Whatever the reason for his apparent lack of depth, Leadbeater comes across as rather starry-eyed a little too often. In his construction of three tests against which to judge whether the Internet in its current “we-think” mode will be good for democracy, equality and freedom, he gives for each a flat “yes.” For the most part, I accept his arguments for that conclusion, but the big problem is that nowhere is there any assurance that the net will stay in that mode for very long. For me, this is this question that needs answering before indulging in merry journalism about what we all are currently experiencing. Just as economists can only be any good if their theories help mitigate the impact of recessions, so it should be that the likes of Leadbeater and Gladwell attempt to analyse and predict what might happen with the current formulas change.

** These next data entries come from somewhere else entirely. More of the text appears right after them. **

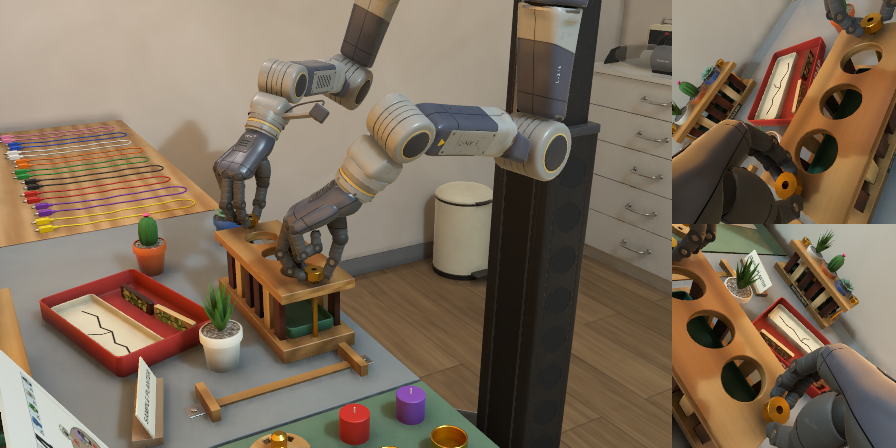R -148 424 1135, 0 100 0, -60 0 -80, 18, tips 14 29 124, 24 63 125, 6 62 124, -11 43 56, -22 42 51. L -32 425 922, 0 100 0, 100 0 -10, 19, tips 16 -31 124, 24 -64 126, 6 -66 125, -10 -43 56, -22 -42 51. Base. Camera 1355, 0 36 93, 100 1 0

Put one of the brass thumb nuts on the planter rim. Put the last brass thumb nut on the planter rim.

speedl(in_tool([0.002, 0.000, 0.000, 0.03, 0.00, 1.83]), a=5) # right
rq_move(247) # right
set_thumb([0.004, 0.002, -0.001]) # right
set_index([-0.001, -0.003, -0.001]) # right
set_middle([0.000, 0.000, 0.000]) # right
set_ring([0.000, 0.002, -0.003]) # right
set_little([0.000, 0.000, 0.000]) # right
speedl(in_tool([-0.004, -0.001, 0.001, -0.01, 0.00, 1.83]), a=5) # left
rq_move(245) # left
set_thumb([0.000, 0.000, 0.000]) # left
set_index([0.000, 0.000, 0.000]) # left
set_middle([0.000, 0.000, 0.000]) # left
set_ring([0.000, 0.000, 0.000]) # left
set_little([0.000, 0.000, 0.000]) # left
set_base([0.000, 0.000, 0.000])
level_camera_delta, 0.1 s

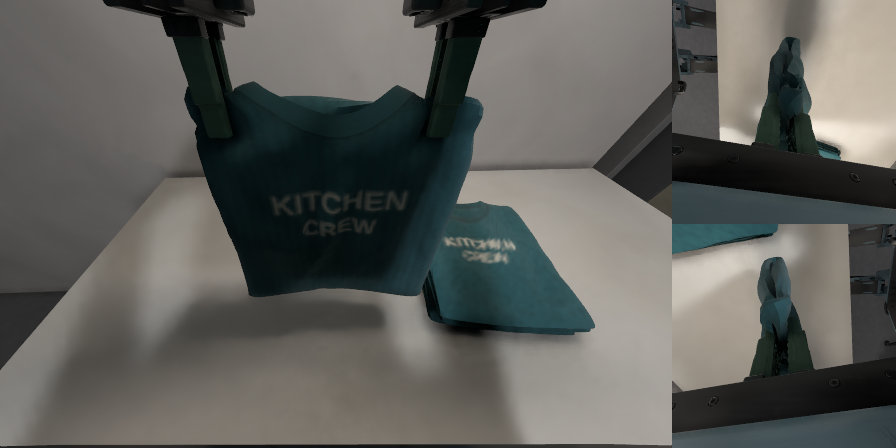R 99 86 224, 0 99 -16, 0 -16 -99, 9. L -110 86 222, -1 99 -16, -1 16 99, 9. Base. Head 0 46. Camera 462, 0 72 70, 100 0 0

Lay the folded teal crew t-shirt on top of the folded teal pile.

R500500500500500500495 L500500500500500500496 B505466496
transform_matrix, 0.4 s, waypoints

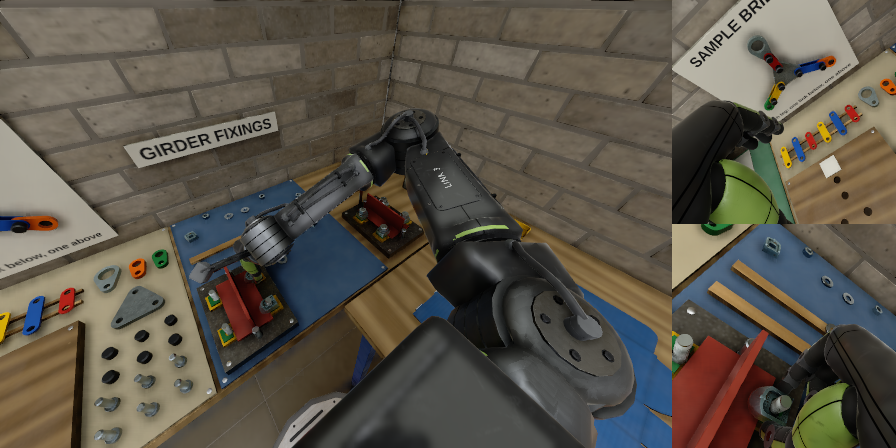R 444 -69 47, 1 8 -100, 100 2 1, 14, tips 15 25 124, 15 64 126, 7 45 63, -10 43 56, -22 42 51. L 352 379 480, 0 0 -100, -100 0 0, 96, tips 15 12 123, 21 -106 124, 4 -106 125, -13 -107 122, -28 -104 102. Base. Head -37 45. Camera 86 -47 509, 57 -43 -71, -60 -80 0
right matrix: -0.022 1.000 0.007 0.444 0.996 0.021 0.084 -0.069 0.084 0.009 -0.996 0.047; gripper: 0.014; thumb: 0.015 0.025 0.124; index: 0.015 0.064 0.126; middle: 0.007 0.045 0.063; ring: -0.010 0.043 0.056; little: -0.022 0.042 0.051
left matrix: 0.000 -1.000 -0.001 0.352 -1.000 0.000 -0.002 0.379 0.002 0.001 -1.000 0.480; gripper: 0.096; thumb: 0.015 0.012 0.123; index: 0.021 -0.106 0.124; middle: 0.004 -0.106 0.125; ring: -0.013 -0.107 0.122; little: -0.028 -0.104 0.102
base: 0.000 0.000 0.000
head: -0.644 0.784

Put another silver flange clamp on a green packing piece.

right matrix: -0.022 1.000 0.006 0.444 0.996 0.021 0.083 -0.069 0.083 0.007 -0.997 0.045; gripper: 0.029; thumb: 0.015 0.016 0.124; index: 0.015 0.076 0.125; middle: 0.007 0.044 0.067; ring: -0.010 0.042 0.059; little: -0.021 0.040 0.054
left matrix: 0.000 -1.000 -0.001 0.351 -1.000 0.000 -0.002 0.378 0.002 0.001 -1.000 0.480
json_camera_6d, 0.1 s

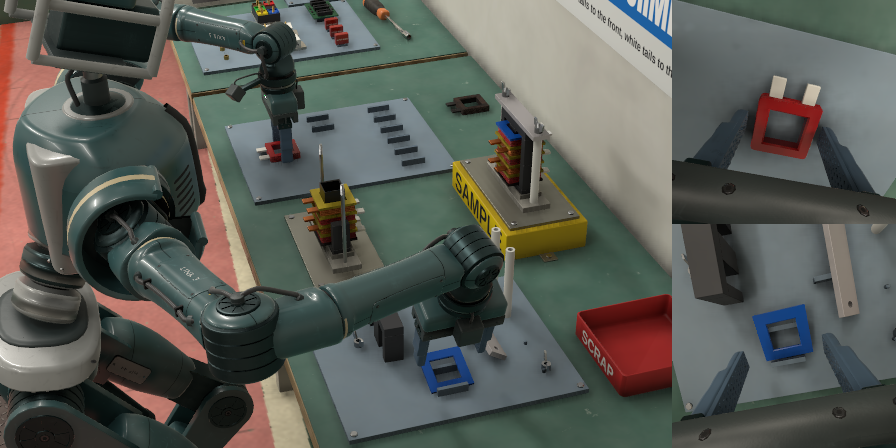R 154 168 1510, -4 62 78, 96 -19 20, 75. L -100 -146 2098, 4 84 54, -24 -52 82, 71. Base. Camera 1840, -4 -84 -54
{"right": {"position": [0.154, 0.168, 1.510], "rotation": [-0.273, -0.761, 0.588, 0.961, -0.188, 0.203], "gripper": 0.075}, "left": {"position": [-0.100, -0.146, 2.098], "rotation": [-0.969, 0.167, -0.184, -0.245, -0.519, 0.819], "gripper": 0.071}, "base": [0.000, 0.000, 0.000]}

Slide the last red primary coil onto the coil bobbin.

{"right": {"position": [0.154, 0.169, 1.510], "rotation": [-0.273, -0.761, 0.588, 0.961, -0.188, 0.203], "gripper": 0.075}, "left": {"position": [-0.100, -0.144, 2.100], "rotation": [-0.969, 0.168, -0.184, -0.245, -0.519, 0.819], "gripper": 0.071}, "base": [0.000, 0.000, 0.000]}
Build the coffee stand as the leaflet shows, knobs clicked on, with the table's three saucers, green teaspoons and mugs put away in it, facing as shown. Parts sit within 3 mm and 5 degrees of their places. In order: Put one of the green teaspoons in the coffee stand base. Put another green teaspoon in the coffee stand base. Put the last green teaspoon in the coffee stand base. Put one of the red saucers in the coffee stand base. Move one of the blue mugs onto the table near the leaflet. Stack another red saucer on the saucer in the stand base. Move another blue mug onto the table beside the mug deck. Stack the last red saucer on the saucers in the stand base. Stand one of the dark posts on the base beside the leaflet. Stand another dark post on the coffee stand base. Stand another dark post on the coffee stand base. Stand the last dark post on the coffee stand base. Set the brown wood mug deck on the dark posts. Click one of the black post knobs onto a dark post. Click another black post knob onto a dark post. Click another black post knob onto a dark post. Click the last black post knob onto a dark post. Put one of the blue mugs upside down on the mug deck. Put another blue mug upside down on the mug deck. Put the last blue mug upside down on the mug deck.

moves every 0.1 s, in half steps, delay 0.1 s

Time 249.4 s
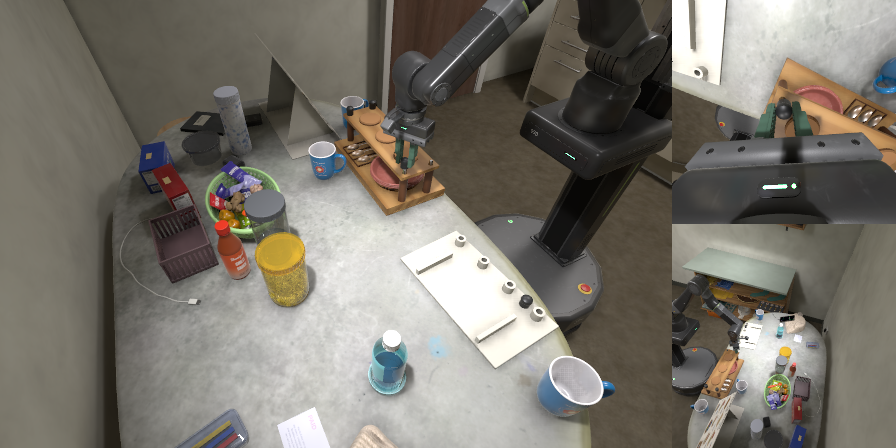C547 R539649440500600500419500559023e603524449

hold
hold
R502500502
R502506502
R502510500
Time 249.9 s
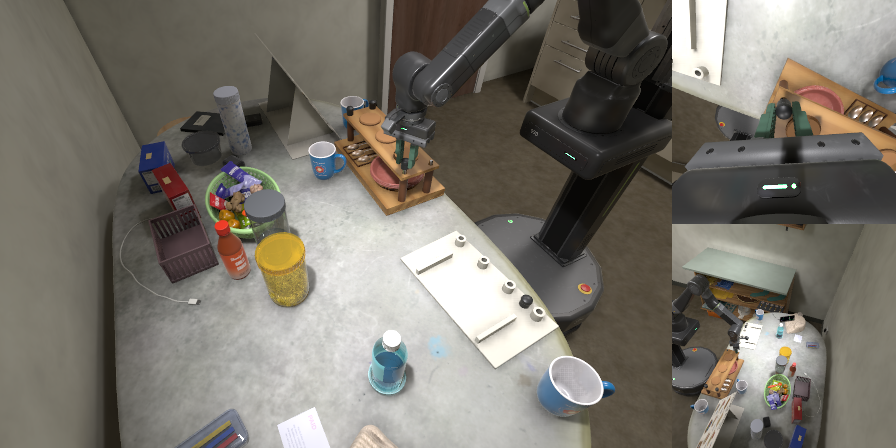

Fortunately, Jonathan Zittrain does just that in his book The Future of the Internet – and How To Stop It. If you want to get some insight under your belt, then Zittrain’s book is in my opinion the one to read. It is all very well knowing that millions are collaborating for no material reward to make an operating system that surpasses the best efforts of a huge corporate entity. What we need to know is what to do about the collateral phenomena of spam, identity theft and the fact we may well throw away the utility of the “we-think” effect entirely if these effects are simply too disruptive to contain with mere ethics and good intentions. Spam, viruses and abuse of the commons, unglamorous and faintly boring though they might be, are at the truly beating heart of the issue of online collaboration and open systems as we have known them. The future of information exchange, power and democracy for all societies hangs right now in the balance. Leadbeater merely dances around the edges of this and so, in my opinion, fails to progress us to any real understanding.